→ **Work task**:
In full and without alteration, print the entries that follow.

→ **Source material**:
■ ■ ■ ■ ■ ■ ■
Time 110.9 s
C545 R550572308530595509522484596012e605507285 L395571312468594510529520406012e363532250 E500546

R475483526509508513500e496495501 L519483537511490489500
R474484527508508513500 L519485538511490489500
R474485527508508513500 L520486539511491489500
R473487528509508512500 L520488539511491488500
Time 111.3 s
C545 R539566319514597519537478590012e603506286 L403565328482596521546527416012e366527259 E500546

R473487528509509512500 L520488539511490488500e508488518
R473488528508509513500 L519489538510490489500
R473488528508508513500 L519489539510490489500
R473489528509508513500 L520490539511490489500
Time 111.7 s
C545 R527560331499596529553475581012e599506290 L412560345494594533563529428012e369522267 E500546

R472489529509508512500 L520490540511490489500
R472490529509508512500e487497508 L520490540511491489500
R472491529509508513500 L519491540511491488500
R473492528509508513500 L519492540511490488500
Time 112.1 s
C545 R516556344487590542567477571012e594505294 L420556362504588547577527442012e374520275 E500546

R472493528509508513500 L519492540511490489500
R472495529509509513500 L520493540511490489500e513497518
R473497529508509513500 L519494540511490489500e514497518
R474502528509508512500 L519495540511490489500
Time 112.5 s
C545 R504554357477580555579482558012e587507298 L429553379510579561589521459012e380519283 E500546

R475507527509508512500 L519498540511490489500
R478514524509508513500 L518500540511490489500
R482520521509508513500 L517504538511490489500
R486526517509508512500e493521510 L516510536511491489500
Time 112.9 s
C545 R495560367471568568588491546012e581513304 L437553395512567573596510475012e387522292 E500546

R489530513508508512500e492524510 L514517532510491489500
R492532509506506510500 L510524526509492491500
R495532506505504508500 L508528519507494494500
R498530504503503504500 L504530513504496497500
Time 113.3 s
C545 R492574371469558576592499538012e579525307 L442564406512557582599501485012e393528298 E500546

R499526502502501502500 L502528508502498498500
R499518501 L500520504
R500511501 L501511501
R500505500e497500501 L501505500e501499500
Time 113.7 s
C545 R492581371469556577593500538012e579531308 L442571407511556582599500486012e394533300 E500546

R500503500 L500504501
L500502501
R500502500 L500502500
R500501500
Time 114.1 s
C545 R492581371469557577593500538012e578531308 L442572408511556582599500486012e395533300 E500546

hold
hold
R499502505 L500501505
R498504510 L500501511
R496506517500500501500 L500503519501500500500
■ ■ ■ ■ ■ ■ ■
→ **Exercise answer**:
Time 110.9 s
C545 R550572308530595509522484596012e605507285 L395571312468594510529520406012e363532250 E500546

R475483526509508513500e496495501 L519483537511490489500
R474484527508508513500 L519485538511490489500
R474485527508508513500 L520486539511491489500
R473487528509508512500 L520488539511491488500
Time 111.3 s
C545 R539566319514597519537478590012e603506286 L403565328482596521546527416012e366527259 E500546

R473487528509509512500 L520488539511490488500e508488518
R473488528508509513500 L519489538510490489500
R473488528508508513500 L519489539510490489500
R473489528509508513500 L520490539511490489500
Time 111.7 s
C545 R527560331499596529553475581012e599506290 L412560345494594533563529428012e369522267 E500546

R472489529509508512500 L520490540511490489500
R472490529509508512500e487497508 L520490540511491489500
R472491529509508513500 L519491540511491488500
R473492528509508513500 L519492540511490488500
Time 112.1 s
C545 R516556344487590542567477571012e594505294 L420556362504588547577527442012e374520275 E500546

R472493528509508513500 L519492540511490489500
R472495529509509513500 L520493540511490489500e513497518
R473497529508509513500 L519494540511490489500e514497518
R474502528509508512500 L519495540511490489500
Time 112.5 s
C545 R504554357477580555579482558012e587507298 L429553379510579561589521459012e380519283 E500546

R475507527509508512500 L519498540511490489500
R478514524509508513500 L518500540511490489500
R482520521509508513500 L517504538511490489500
R486526517509508512500e493521510 L516510536511491489500
Time 112.9 s
C545 R495560367471568568588491546012e581513304 L437553395512567573596510475012e387522292 E500546

R489530513508508512500e492524510 L514517532510491489500
R492532509506506510500 L510524526509492491500
R495532506505504508500 L508528519507494494500
R498530504503503504500 L504530513504496497500
Time 113.3 s
C545 R492574371469558576592499538012e579525307 L442564406512557582599501485012e393528298 E500546

R499526502502501502500 L502528508502498498500
R499518501 L500520504
R500511501 L501511501
R500505500e497500501 L501505500e501499500
Time 113.7 s
C545 R492581371469556577593500538012e579531308 L442571407511556582599500486012e394533300 E500546

R500503500 L500504501
L500502501
R500502500 L500502500
R500501500
Time 114.1 s
C545 R492581371469557577593500538012e578531308 L442572408511556582599500486012e395533300 E500546

hold
hold
R499502505 L500501505
R498504510 L500501511
R496506517500500501500 L500503519501500500500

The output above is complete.